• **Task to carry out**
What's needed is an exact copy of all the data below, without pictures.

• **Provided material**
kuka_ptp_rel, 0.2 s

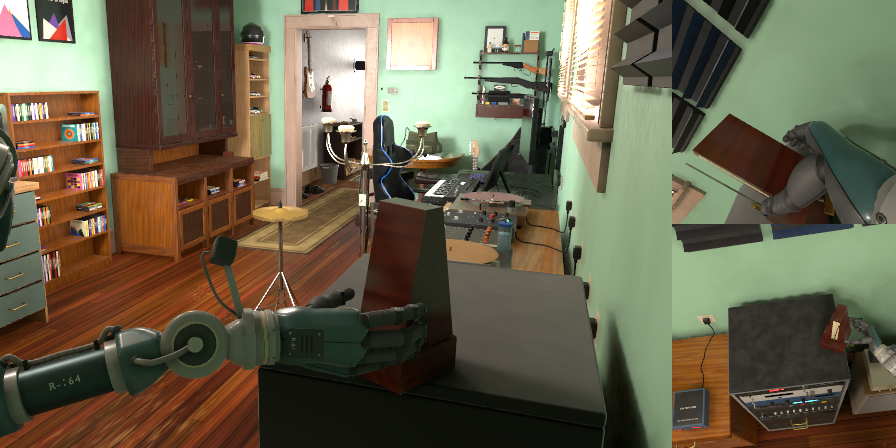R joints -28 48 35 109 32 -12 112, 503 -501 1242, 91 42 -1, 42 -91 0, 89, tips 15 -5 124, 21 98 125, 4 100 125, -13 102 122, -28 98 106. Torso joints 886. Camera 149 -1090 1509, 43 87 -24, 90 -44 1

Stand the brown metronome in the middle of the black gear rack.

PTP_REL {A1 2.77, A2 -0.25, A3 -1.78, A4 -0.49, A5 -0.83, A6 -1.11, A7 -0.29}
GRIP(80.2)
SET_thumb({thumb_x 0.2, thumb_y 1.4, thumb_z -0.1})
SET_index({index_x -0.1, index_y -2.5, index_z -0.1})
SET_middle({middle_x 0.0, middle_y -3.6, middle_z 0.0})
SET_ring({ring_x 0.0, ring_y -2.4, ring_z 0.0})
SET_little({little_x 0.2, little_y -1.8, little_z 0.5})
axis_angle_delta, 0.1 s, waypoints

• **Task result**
kuka_ptp_rel, 0.2 s

R joints -28 48 35 109 32 -12 112, 503 -501 1242, 91 42 -1, 42 -91 0, 89, tips 15 -5 124, 21 98 125, 4 100 125, -13 102 122, -28 98 106. Torso joints 886. Camera 149 -1090 1509, 43 87 -24, 90 -44 1

Stand the brown metronome in the middle of the black gear rack.

PTP_REL {A1 2.77, A2 -0.25, A3 -1.78, A4 -0.49, A5 -0.83, A6 -1.11, A7 -0.29}
GRIP(80.2)
SET_thumb({thumb_x 0.2, thumb_y 1.4, thumb_z -0.1})
SET_index({index_x -0.1, index_y -2.5, index_z -0.1})
SET_middle({middle_x 0.0, middle_y -3.6, middle_z 0.0})
SET_ring({ring_x 0.0, ring_y -2.4, ring_z 0.0})
SET_little({little_x 0.2, little_y -1.8, little_z 0.5})
axis_angle_delta, 0.1 s, waypoints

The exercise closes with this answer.